Скрипач играл с чувством, что пересекает пустыню. И когда очередной мираж не умер, а натёк предрассветною дымкой, чудо свершилось: он услышал тишину. В тишине было всё: образы и мелодии, вещи и смыслы, которые он когда-либо воплощал, которые знал или о которых догадывался. Внезапно он услышал, что за пределами той музыки, какою он заполнял мыслимое пространство и останавливал время, есть неисчерпаемость, испещрённая измерениями, – и в каждом из них открывался новый мир. Возможно, тишина вмещала Вселенную, но имела структуру. И она вела его, вела его руку. Виртуоз даже видел, что движение смычка изменилось, что пальцев на левой руке стало будто больше пяти, что скрипка вибрирует, соскальзывая с плеча, словно собираясь взлететь.
Он понял, что играет иначе, что музыка его прорвала горизонт и достигла свойств, которых раньше он не мог ни назвать, ни представить. Но залог её – был в тишине, в её скрученной в спираль движения бесконечности. В этом и состояла исподволь обещанная бесом высшая мука – не слышать собственного творения. И разве мог какой-нибудь случайный слушатель объяснить виртуозу, что тот, на самом деле, играет…
Пока совсем не рассвело, он упивался неслышимой музыкой, и страстно мечтал отказаться от неё, вернуть этот страшный дар. Но он заранее знал, что возврата не будет.
И прошло сколько-то часов или лет, прежде чем виртуоз понял, что скрипка уже не нужна, что тишина сама способна играть в нём. В газетах же писали о сломленном болезнью гении, навек замолчавшем.

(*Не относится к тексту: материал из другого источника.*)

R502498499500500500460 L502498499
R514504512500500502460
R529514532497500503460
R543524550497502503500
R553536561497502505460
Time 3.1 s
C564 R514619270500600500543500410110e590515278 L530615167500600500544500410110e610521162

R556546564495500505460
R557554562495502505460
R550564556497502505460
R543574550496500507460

И только в той бездне, куда влекла его своею музыкой тишина, всё чаще и горячей вспыхивали жёлто-красные ждущие всполохи…
Письма с Парнаса
Любезный собрат! Ваша последняя статья, переведённая и перепечатанная разом несколькими нашими газетами, произвела фурор среди столичной интеллигенции. С горечью за своих соотечественников должен свидетельствовать, что большинство представителей нашего «сословия», в том числе те, кого в нормальных условиях отличает здравый смысл, толерантность и чуткое понимание подоплёки вещей, – увы, и они, оказавшись охвачены предвоенной истерией, скорее, брызжа слюной, рассыпали инвективы, чем попытались вдуматься в высокий гражданский смысл Ваших мыслей. Тем ценнее солидарность немногих, мнением которых я особенно дорожу. Ваш анализ борьбы социальных инстинктов, жертвующих коллективным самосохранением во имя фантасмагорических интересов отельных групп и разложившихся личностей, интересов, в конце концов, самоубийственных, математически точен и хирургически беспощаден. Даже не верится, что эти суровые слова произнесены одним из тончайших современных лириков, виртуозом по части передачи зыбких, неопределённых ощущений. У Вас всё определённо и принципиально. Признаюсь, не только с сочувствием, но и с некоторой завистью прочёл я Вашу статью. Впрочем, превыше зависти потребность, почти физическая, выразить нюансы собственного душевного состояния, облечь дрожь и негодование Музы в набатные слова.